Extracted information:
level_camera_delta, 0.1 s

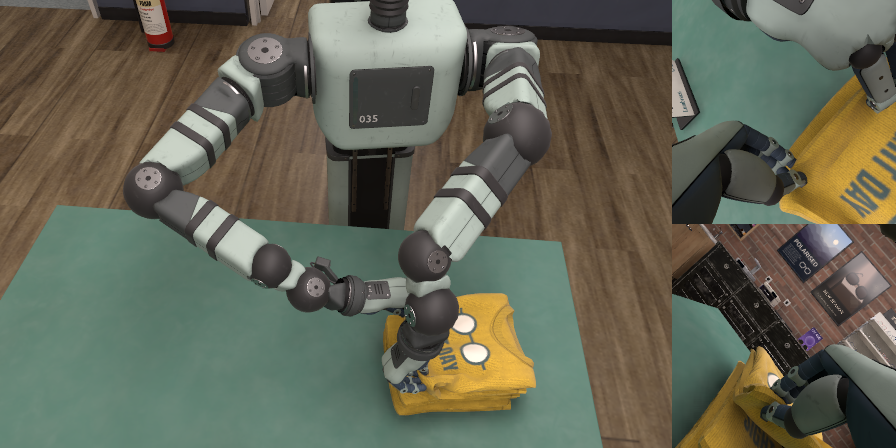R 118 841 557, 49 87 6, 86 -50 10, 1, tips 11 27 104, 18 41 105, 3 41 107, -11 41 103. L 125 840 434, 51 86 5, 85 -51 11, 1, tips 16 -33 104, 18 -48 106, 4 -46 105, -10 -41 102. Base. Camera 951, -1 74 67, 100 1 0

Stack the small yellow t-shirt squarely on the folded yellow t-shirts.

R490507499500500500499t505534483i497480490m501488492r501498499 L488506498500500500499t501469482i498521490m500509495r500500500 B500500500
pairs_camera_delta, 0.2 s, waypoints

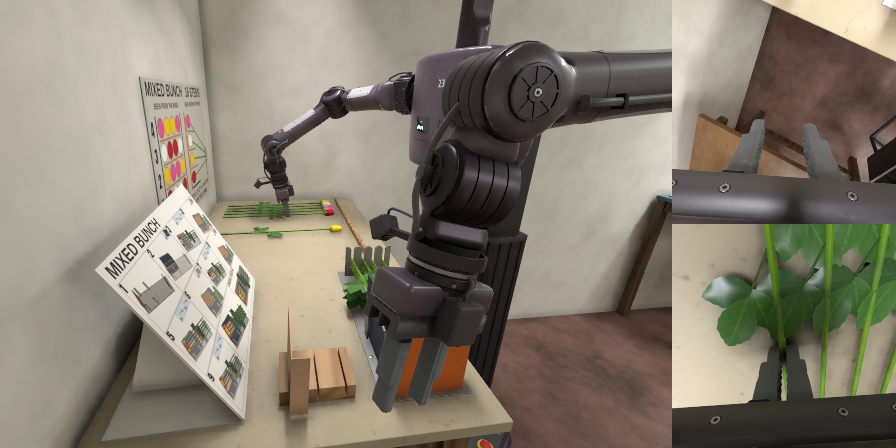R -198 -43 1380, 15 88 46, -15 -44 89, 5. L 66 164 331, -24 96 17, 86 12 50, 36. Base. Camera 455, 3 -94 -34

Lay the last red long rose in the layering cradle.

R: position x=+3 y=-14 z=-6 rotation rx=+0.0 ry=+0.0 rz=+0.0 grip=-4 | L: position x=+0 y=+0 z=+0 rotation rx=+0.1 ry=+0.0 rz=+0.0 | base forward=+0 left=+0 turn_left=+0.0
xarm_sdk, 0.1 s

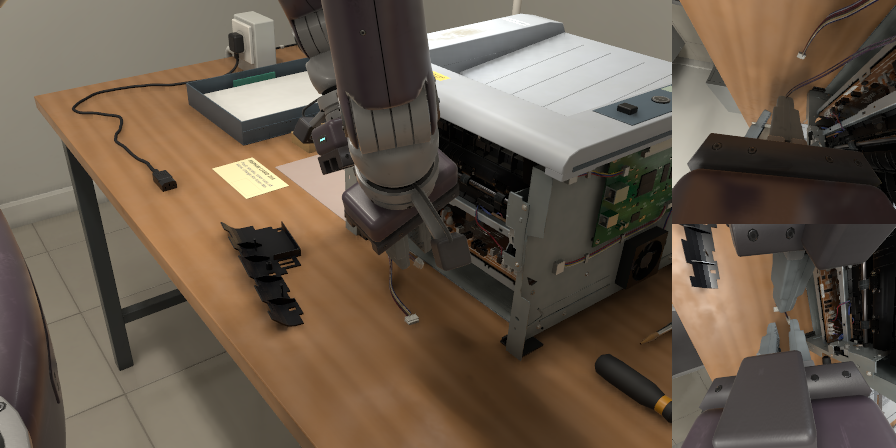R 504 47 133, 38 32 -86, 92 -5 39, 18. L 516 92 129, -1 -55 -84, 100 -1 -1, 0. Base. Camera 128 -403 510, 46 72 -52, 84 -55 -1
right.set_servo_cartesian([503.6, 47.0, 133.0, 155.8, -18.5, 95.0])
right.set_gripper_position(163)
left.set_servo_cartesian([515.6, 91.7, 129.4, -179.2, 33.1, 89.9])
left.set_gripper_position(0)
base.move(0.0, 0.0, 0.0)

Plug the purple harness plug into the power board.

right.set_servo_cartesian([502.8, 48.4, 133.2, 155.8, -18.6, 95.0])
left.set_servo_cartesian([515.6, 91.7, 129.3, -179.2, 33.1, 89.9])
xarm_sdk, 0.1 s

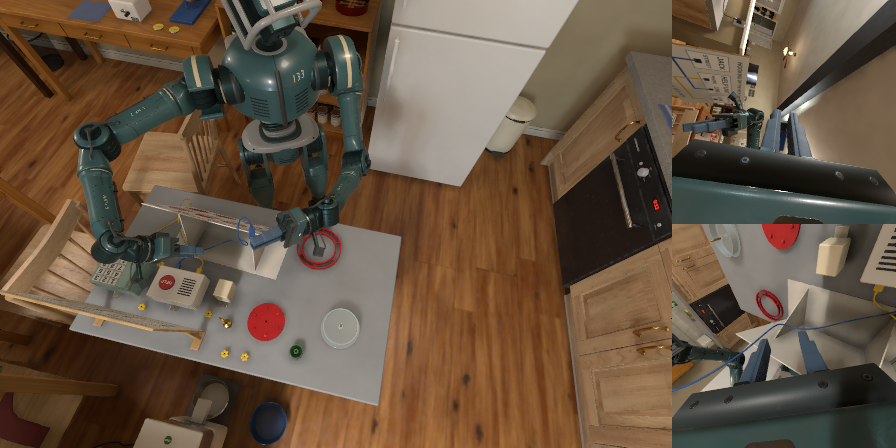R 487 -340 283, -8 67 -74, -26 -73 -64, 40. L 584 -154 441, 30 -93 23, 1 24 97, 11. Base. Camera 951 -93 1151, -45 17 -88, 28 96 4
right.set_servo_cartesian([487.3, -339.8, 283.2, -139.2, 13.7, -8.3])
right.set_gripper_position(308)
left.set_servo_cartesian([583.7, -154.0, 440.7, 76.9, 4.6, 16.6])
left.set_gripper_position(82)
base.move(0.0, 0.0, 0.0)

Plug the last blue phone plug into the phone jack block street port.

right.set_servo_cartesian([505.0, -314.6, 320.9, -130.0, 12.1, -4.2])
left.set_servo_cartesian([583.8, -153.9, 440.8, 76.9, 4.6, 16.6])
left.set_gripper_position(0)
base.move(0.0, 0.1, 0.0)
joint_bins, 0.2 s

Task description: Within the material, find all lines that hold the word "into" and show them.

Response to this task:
Plug the purple harness plug into the power board.
Plug the last blue phone plug into the phone jack block street port.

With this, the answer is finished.